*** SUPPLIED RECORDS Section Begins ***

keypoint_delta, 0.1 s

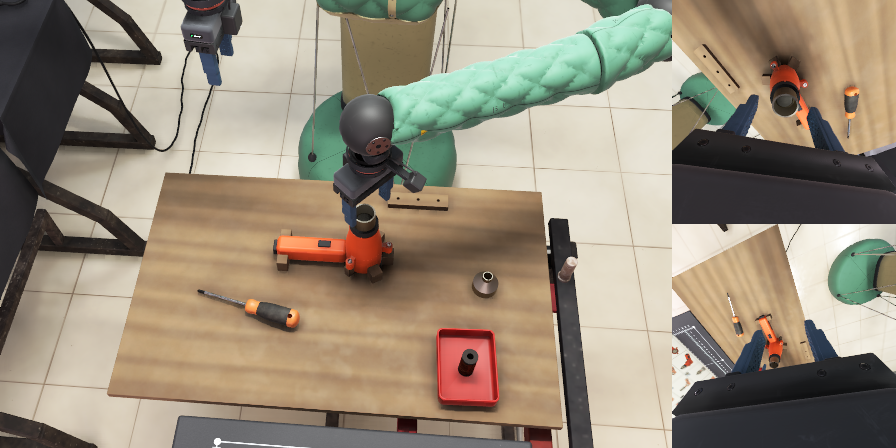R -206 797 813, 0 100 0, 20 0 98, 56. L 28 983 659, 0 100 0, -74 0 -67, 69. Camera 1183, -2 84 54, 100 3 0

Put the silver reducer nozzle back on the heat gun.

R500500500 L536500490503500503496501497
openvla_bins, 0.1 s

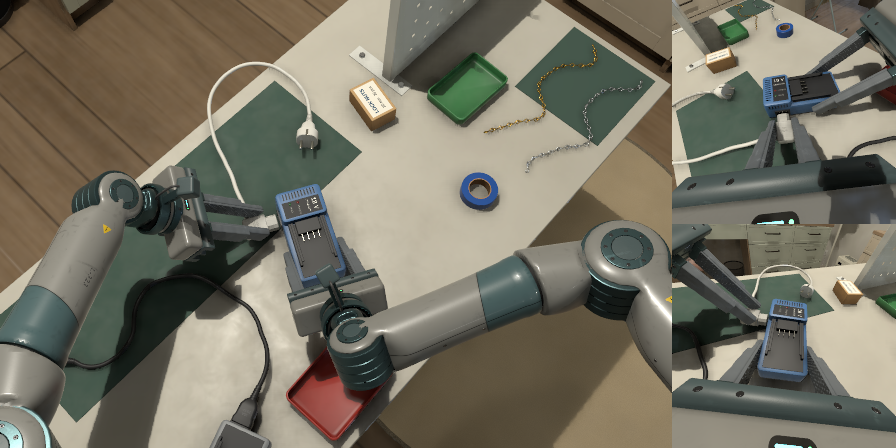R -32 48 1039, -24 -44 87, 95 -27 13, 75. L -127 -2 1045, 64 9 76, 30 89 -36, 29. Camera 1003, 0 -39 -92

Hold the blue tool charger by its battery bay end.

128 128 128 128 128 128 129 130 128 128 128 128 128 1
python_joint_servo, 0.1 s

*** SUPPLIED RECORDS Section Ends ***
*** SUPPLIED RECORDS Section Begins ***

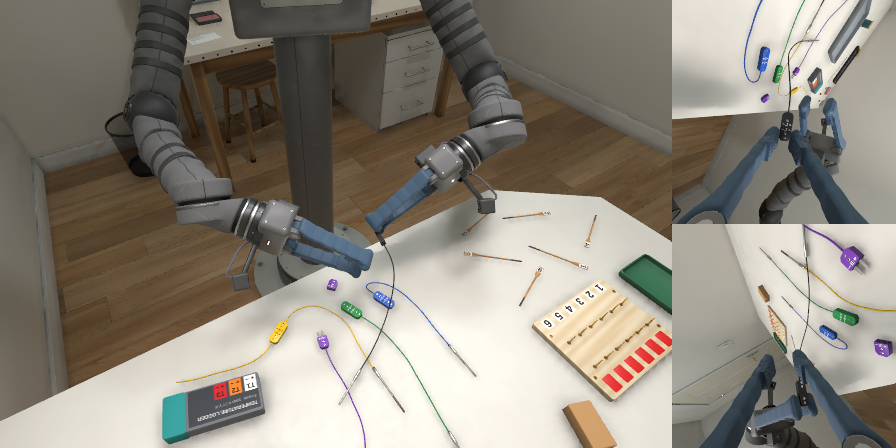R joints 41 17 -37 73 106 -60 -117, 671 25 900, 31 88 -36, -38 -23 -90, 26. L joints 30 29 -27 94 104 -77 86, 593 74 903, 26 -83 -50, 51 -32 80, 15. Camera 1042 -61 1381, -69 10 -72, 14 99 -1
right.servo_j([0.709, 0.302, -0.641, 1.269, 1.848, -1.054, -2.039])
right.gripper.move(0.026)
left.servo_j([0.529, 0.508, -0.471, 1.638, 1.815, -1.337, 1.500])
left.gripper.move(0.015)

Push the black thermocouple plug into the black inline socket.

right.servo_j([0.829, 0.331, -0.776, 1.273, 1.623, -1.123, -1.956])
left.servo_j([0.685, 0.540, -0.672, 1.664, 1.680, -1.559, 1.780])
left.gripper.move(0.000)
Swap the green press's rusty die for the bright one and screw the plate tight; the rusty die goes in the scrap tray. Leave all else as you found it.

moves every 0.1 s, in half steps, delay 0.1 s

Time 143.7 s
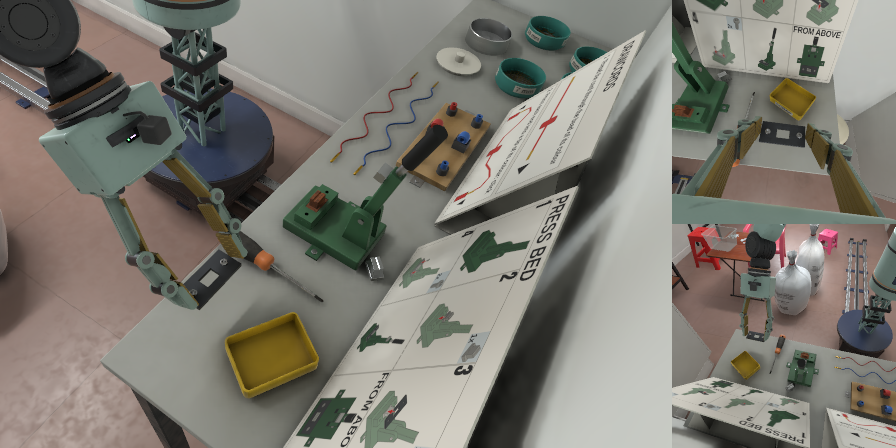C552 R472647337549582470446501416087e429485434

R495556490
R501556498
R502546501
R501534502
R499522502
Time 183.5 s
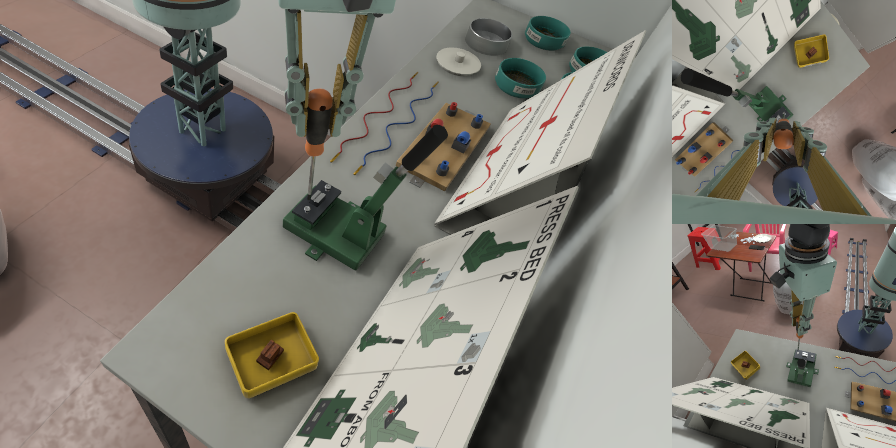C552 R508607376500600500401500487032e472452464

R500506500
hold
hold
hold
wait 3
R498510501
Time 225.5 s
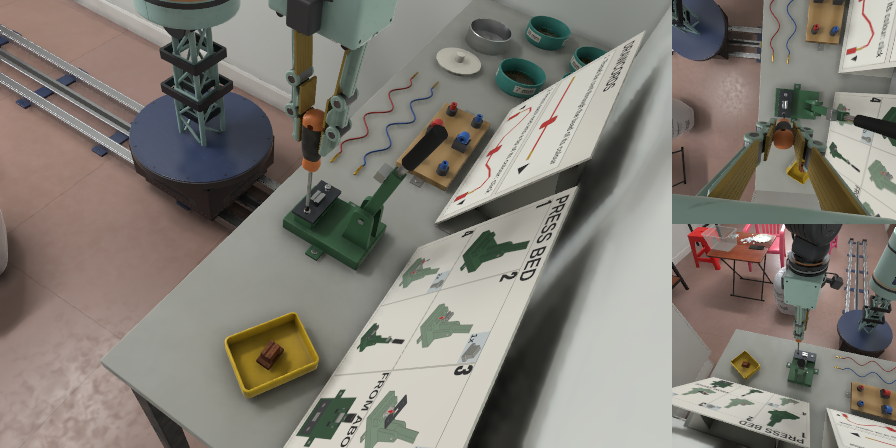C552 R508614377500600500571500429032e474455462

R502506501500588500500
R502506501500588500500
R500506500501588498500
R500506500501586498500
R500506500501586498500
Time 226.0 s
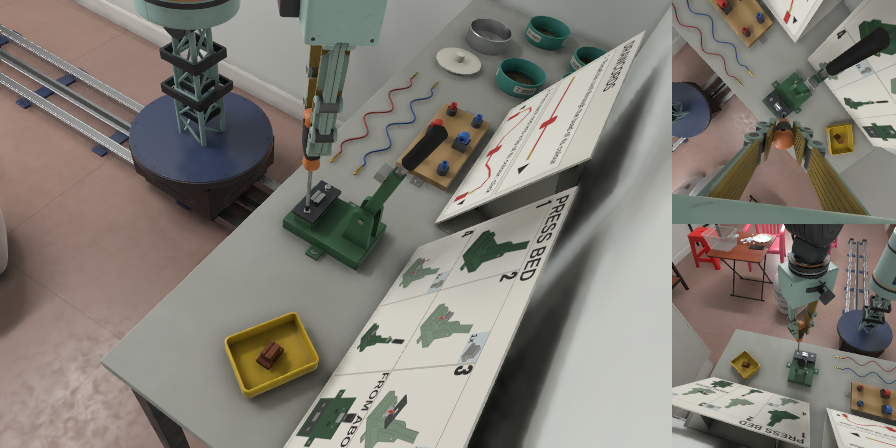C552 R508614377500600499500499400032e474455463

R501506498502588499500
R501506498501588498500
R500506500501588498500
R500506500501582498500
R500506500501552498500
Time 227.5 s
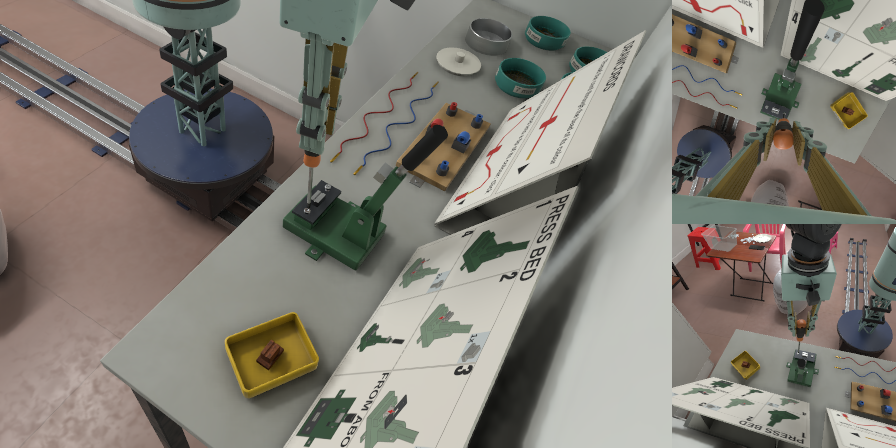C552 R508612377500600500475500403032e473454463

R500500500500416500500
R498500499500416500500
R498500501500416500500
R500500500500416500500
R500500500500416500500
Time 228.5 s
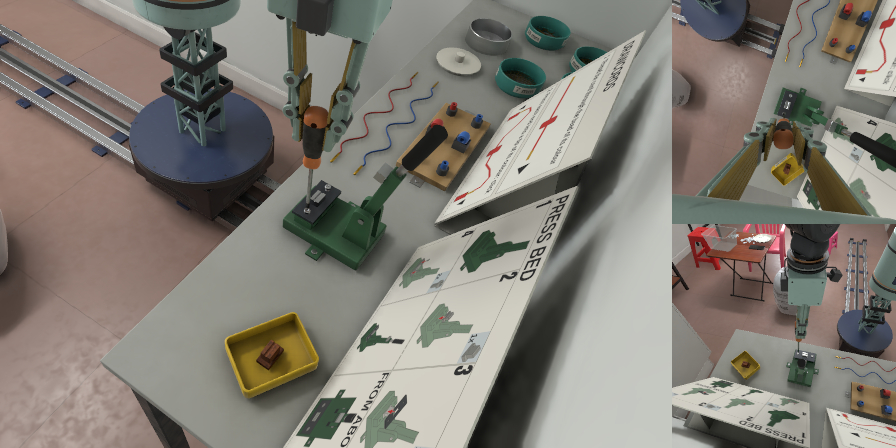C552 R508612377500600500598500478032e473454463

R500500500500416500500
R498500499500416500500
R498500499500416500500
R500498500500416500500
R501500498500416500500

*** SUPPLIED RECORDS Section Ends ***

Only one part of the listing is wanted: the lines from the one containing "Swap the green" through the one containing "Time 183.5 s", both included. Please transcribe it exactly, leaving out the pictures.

Swap the green press's rusty die for the bright one and screw the plate tight; the rusty die goes in the scrap tray. Leave all else as you found it.

moves every 0.1 s, in half steps, delay 0.1 s

Time 143.7 s
C552 R472647337549582470446501416087e429485434

R495556490
R501556498
R502546501
R501534502
R499522502
Time 183.5 s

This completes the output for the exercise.